If you’re interested in cryptocurrency past its value in utility, then you might be considering investing in some of it. Interestingly enough, investing in cryptocurrency isn’t as different as investing in any other stock for the most part.
For example, if you’re looking to participate in an Initial Coin Offering (ICO), it’s up to you to do your own due diligence. Much like regular companies going public, companies offering ICOs will generally release prospectus to attract investors.
A good sign will be the reputation of the company doing the ICO, along with whom other notable investors are. Since these are all likely to be digital offerings you also need to be aware of whether you’re buying a slice of the company or merely some value equivalent in the cryptocurrency.
ICO vs Dot Com Burst
Investors who were around for the dot com burst also have to be aware that there is a distinction between a currency that is new and that is still under development. Developmental currencies are much higher in risk profile and the company carrying out the ICO is likely looking for funds to further develop it.
While all of this may be the ‘same old’ for seasoned investors, the digital nature brings to the surface yet another risk – security (read more here).

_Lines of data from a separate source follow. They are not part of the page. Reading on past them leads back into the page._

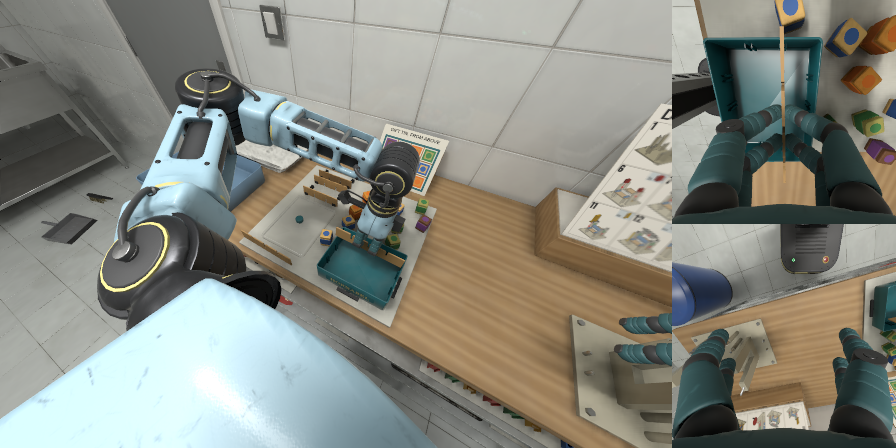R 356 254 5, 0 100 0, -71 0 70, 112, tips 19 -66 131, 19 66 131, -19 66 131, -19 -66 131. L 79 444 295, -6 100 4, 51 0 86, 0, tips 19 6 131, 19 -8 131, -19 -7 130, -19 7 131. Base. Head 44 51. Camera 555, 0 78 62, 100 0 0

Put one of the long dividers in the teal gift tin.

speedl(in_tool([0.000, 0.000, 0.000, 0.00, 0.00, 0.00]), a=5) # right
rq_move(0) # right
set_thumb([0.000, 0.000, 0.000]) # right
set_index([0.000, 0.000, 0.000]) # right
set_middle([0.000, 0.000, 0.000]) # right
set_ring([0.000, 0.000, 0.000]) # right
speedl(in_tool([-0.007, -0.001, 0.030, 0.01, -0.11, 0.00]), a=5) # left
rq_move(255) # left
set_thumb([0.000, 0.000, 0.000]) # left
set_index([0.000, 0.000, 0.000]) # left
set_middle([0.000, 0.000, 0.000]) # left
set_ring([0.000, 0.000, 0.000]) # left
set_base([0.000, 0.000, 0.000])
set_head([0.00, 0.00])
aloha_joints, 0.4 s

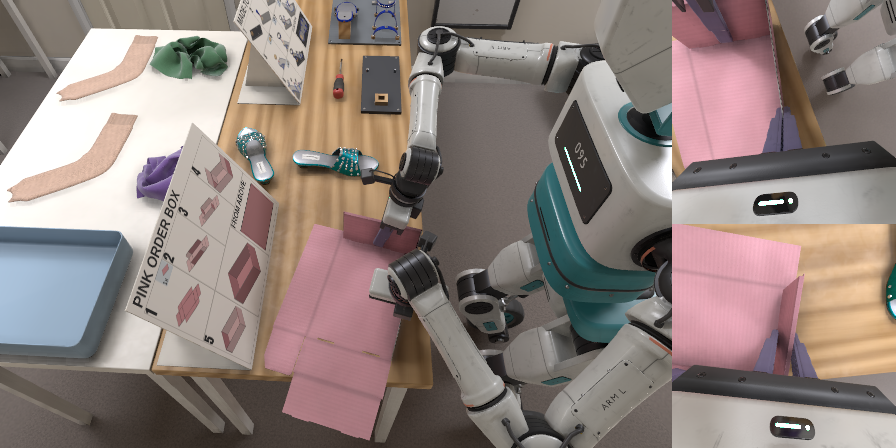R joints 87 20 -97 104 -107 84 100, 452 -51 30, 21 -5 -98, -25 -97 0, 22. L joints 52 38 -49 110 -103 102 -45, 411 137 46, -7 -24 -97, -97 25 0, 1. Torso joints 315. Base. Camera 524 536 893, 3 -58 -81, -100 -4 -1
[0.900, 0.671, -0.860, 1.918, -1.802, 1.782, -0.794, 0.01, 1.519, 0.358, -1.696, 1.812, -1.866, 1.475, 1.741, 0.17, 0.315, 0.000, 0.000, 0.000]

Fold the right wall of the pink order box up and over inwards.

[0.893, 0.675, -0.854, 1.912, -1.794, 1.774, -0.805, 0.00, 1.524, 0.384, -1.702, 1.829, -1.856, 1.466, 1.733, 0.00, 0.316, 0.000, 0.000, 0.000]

Final Thoughts: No Harm Trying
As you can see, while cryptocurrency may be a little daunting, the mechanics of it aren’t really different from other forms of digital currency. In fact, the security on cryptocurrency is often much higher than most digital wallets can provide.
There isn’t much harm in signing up for a cryptocurrency wallet and buying small amounts of currency to experiment with. As long as you don’t dump your life savings into your crypto wallet, you should be fine.